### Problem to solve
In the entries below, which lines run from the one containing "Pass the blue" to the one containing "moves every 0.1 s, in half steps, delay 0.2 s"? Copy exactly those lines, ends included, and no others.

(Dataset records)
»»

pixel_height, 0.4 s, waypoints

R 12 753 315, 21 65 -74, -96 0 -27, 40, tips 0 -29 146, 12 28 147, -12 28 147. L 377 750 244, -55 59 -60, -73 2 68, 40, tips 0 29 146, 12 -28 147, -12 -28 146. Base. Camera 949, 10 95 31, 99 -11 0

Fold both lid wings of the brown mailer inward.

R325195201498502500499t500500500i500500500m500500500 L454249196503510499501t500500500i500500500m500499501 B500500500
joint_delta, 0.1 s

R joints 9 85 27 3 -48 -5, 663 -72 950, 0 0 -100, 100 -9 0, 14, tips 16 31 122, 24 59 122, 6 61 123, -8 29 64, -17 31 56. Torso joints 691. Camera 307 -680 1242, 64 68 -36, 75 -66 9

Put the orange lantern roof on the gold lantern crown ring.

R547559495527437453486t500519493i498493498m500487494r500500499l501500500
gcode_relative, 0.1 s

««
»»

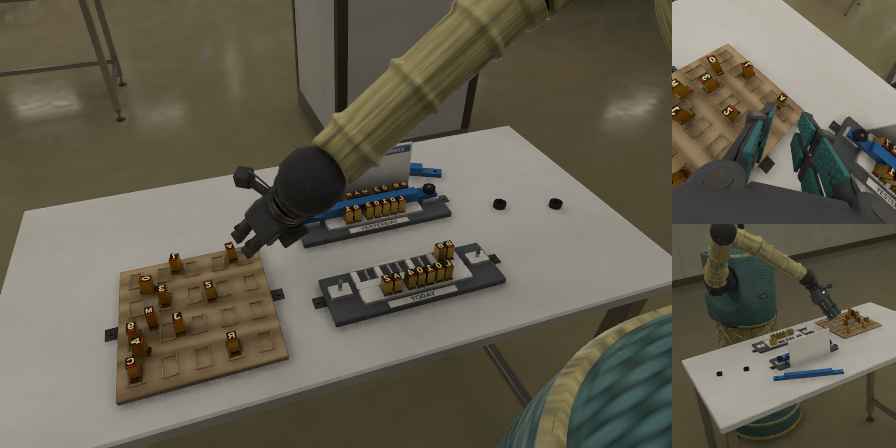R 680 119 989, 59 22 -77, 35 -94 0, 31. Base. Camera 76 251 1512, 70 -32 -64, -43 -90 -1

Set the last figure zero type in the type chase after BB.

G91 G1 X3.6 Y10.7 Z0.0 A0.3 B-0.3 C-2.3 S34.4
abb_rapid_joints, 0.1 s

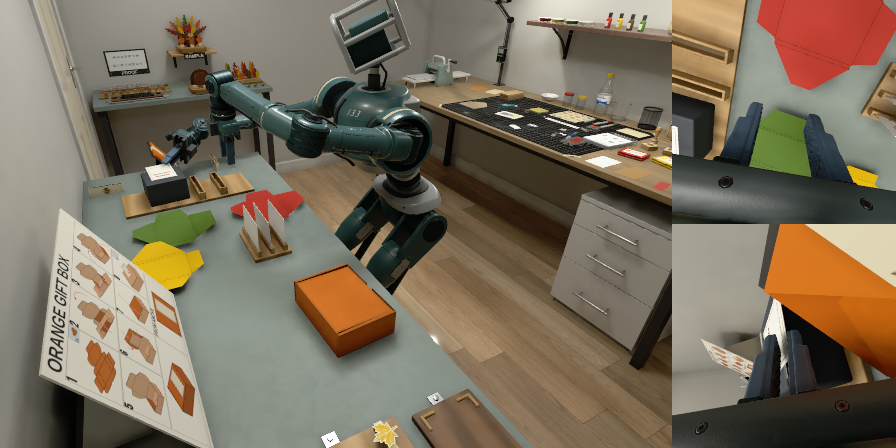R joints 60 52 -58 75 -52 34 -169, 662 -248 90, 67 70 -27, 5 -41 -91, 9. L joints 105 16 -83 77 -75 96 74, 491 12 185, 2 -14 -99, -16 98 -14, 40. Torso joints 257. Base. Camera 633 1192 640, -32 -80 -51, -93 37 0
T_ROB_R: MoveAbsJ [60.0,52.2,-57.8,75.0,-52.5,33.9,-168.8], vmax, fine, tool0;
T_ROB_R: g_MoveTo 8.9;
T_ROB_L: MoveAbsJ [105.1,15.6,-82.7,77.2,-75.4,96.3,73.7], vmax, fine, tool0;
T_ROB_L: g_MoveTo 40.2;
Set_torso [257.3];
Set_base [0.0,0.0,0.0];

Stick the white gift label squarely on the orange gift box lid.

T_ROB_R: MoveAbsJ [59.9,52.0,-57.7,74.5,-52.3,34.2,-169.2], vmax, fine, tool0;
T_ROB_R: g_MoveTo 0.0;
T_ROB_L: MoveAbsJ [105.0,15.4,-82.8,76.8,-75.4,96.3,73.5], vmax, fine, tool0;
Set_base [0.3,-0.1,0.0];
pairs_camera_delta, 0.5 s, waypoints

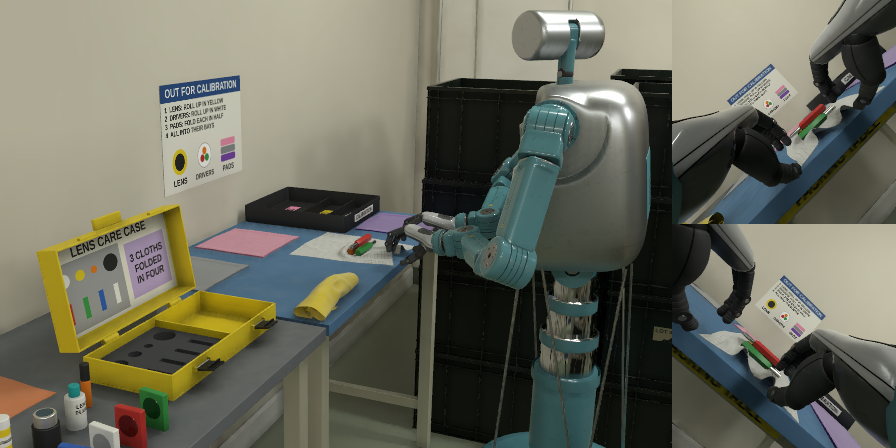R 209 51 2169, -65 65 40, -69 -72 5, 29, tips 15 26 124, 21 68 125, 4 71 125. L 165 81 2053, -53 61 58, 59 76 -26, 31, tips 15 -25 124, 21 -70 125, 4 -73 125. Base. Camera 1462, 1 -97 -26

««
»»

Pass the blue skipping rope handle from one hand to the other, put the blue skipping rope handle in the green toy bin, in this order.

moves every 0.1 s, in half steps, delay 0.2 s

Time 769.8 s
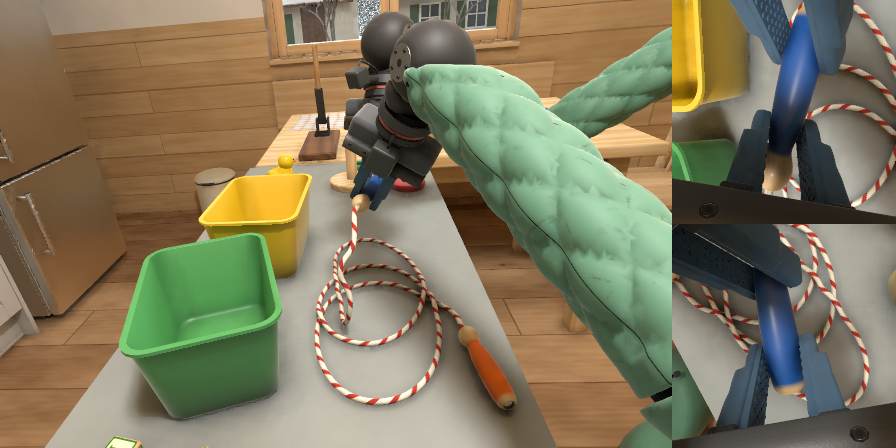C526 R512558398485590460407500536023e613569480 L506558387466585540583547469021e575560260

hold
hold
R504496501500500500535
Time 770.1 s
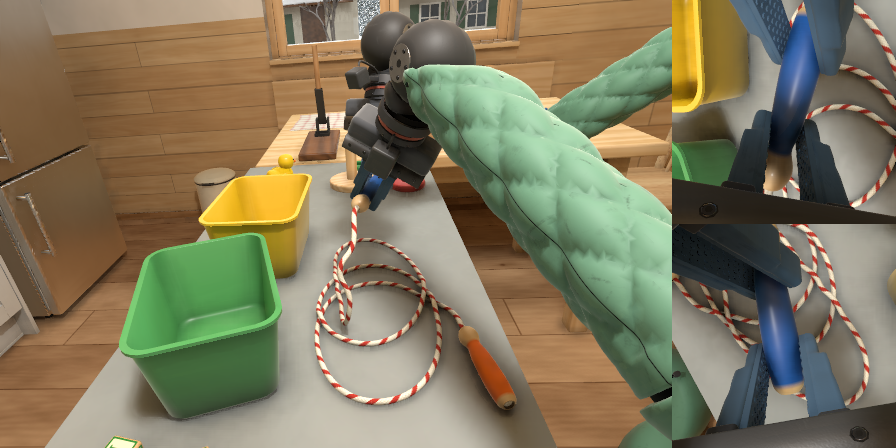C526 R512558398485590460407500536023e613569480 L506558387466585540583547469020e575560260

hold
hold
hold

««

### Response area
Pass the blue skipping rope handle from one hand to the other, put the blue skipping rope handle in the green toy bin, in this order.

moves every 0.1 s, in half steps, delay 0.2 s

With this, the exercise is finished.